Since 1979 (when wild polio was eliminated in the United States), the approximately 10 cases per year of polio seen in this country were traced to OPV.
heck wooping cough is on the rise.
Measles
from WHO
Measles remains a leading cause of death among young children, despite the availability of a safe and effective vaccine for the past 40 years. An estimated 345 000 people, the majority of them children, died from measles in 2005 (the latest year for which figures are available).
Measles is one of the most contagious diseases known. Almost all non-immune children contract measles if exposed to the virus. Measles is an acute viral illness caused by a virus in the paramyxovirus family. As a respiratory disease, measles virus normally grows in the cells that line the back of the throat and in the cells that line the lungs. Measles is a human disease with no known animal reservoir.

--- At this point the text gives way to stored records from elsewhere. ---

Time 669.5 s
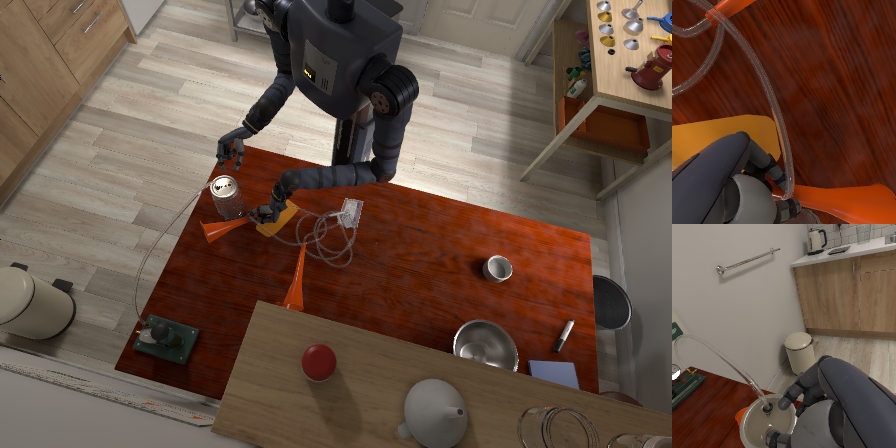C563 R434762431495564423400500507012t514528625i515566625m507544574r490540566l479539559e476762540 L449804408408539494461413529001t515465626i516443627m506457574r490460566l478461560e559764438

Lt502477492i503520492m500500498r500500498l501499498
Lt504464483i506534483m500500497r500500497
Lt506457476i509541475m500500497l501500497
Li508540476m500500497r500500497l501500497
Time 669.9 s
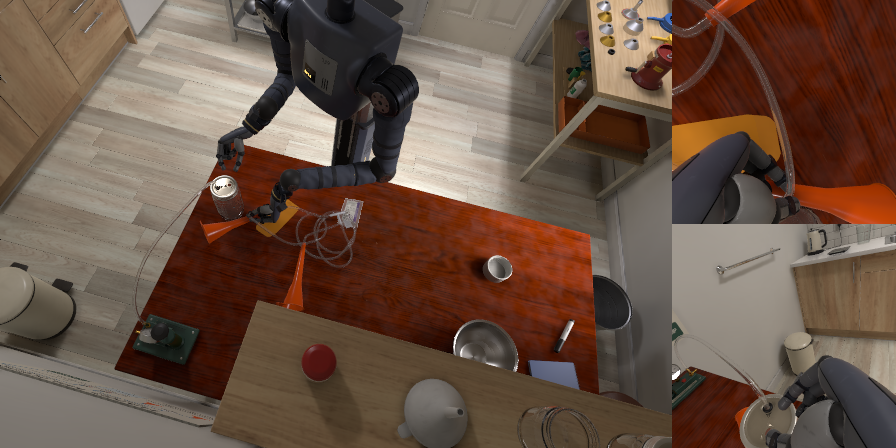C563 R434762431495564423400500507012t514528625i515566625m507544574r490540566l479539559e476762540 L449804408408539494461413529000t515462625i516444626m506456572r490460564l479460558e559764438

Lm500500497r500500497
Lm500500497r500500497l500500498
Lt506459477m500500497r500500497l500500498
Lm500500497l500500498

Vaccination has had a major impact on measles deaths. From 2000 to 2005, more than 360 million children globally received measles vaccine through supplementary immunization activities. Moreover, improvements have been made in routine immunization over this period. These accelerated activities have resulted in a significant reduction in estimated global measles deaths. Overall, global measles mortality decreased by 60% between 1999 and 2005. The largest gains occurred in Africa where measles cases and deaths decreased by nearly 75%.
( and because most are so out of date for small pox vaccinations here , if one were to introduce it back we'd be in serious trouble. yes the virus still exists.)